Syllabus: GS3- Environment degradation

News- The article explains the impacts of deglobalisation on efforts to fight climate change.

What are the impacts of degobalisation on fighting against climate change?

Mitigation– Climate agreements will be easy to conclude if the world is not fragmented economically. It will be easy to transfer technology in exchange for emission commitment.

Free movement of people will make it easy to monitor climate actions.

Deglobalisation will hinder the production and innovation needed to replace carbon-intensive production processes with climate-friendly ones. Consider battery production for renewable energy for mitigation. Key inputs for the battery are in short supply. It needs free movement of resources to sustain the production of batteries.

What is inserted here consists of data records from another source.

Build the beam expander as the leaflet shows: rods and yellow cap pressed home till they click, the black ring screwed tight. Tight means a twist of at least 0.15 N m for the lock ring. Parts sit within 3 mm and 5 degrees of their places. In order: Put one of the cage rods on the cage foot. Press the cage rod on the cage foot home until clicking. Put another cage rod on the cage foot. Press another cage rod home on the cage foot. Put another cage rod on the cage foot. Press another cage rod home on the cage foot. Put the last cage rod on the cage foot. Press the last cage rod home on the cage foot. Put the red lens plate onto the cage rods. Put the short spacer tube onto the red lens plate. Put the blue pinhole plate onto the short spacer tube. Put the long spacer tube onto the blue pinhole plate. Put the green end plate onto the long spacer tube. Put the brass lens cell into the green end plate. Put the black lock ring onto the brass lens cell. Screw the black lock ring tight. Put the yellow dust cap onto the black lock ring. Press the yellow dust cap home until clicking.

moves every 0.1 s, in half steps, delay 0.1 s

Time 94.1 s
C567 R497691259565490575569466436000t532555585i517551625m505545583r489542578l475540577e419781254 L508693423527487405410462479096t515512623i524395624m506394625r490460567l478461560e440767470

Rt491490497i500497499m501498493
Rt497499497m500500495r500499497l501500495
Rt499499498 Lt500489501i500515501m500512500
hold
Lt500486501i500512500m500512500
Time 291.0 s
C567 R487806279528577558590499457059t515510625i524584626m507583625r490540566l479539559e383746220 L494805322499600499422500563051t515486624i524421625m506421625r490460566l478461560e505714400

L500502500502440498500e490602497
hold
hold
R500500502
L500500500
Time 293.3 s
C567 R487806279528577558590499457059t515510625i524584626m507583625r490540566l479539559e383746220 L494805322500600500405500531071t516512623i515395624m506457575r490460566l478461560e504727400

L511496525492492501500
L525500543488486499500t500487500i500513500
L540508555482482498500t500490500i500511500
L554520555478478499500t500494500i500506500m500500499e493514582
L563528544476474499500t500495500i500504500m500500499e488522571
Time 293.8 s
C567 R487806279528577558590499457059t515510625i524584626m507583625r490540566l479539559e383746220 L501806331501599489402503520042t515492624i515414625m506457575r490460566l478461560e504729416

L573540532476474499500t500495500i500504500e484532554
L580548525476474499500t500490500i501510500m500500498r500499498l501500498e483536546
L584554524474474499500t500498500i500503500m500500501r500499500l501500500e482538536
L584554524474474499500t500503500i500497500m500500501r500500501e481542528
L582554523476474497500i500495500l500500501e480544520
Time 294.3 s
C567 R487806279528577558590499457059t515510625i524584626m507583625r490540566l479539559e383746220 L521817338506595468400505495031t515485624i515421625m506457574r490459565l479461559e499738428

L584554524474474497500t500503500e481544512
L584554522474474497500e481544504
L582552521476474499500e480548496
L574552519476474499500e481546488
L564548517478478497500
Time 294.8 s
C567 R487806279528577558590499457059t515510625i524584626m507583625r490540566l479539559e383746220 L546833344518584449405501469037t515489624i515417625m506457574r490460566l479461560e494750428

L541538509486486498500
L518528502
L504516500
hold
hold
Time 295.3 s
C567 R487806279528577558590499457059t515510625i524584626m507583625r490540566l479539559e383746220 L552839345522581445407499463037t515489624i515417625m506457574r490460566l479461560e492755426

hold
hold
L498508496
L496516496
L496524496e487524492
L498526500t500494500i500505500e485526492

Adaptation– It will be harder in a deglobalised world. New crops and technologies for adaptation will require more innovation, investment and financing. If flow of these things is impeded because of closed borders, developing countries will face difficulties in accessing them.

The surest way for developing countries to achieve more growth is export of goods and services. Protectionist measures by developed countries will impede such growth. Hence, lack of funds will limit adaptation in the developing world.

Global diversification will bring more resilience. The supply chain will have multiple suppliers. It will be easy to shift production from a climate-hit supplier to elsewhere.

Migration- If mitigation and adaptation fail, more people will be forced to migrate. Closed borders will make climate refugees more vulnerable.

Deglobalisation will hamper efforts for global agreement on climate refugees.

What is the way forward?

International community should negotiate a Geneva convention style pact. It will create safe spheres of continued global interaction that are protected from sanctions and bans in most circumstances.

We should set stringent conditions for denying countries access to global payment infrastructure and for applying sanctions.

Effective climate actions require continued globalisation.